Links: China’s iron grip on Hollywood, the sociobiology debate, carbontech, and more!

* “China’s iron grip on Hollywood began in 1998 with a Martin Scorsese movie and a groveling apology from Disney.” This is one of these big stories that’s not being told much, and it’s important because the people who tell many of the biggest and most important stories in our society are in effect subject to the censorship of the Chinese government. Weirdly, at least to me, many of the people who profess to be against oppression and such are silent on this issue, which seems proportionally more important than many issues of great media and social media prominence.

* “The high cost of divorce.” That is, literal, legal costs.

* “Rereading Defenders of the Truth: The Sociobiology Debate.” I read Defenders of the Truth a few years ago, and it is a good but very thorough book. Very, very thorough. Few will want to follow all of its twists and turns, I think.
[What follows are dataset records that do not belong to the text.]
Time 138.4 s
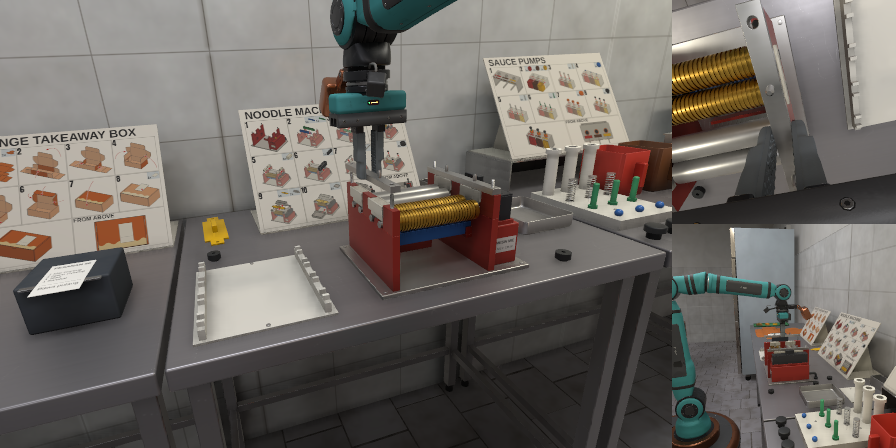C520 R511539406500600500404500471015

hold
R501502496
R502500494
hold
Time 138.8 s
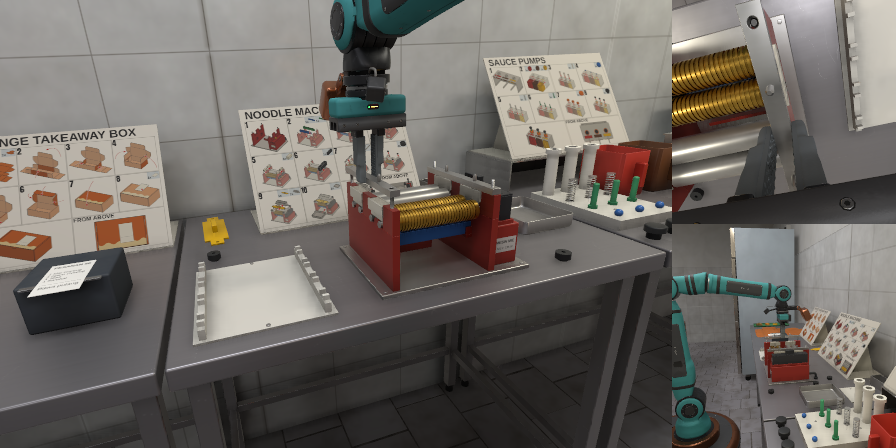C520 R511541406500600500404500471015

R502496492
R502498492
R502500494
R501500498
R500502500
* “Education Week: Educational Assessments are Valid, Reliable, and Remarkably Predictive,” yet extremely politically suspect in some precincts. There is also a great podcast with Marc Andreessen in which he talks about this and related matters.

* Bad apple: the cancelled writer and programmer who was supposed to work at Apple is back.

* “The man whose software ate the world.” Same author as above: worth subscribing to.

* “Where Did the Coronavirus Come From? What We Already Know Is Troubling.” Long, impressive, detailed, and consistent with the “lab leak” hypothesis.

* “Has the Carbontech Revolution Begun?” One hopes so.

* “Mate Selection for Modernity.” Depressing, maybe, but knowledge is also power, I’ve been told.

* “Culture Wars are Long Wars.” Perspective counts.

* “Sixty years of climate change warnings.”

* “Why a Chinese invasion of Taiwan would be a catastrophe for China and the world.” A catastrophic miscalculation, or series of them, have led to a number of catastrophic wars: just because something will be catastrophic, doesn’t mean it won’t happen.

* “The plants that change our consciousness: How three plant-derived drugs – caffeine, opium and mescaline – shape society.”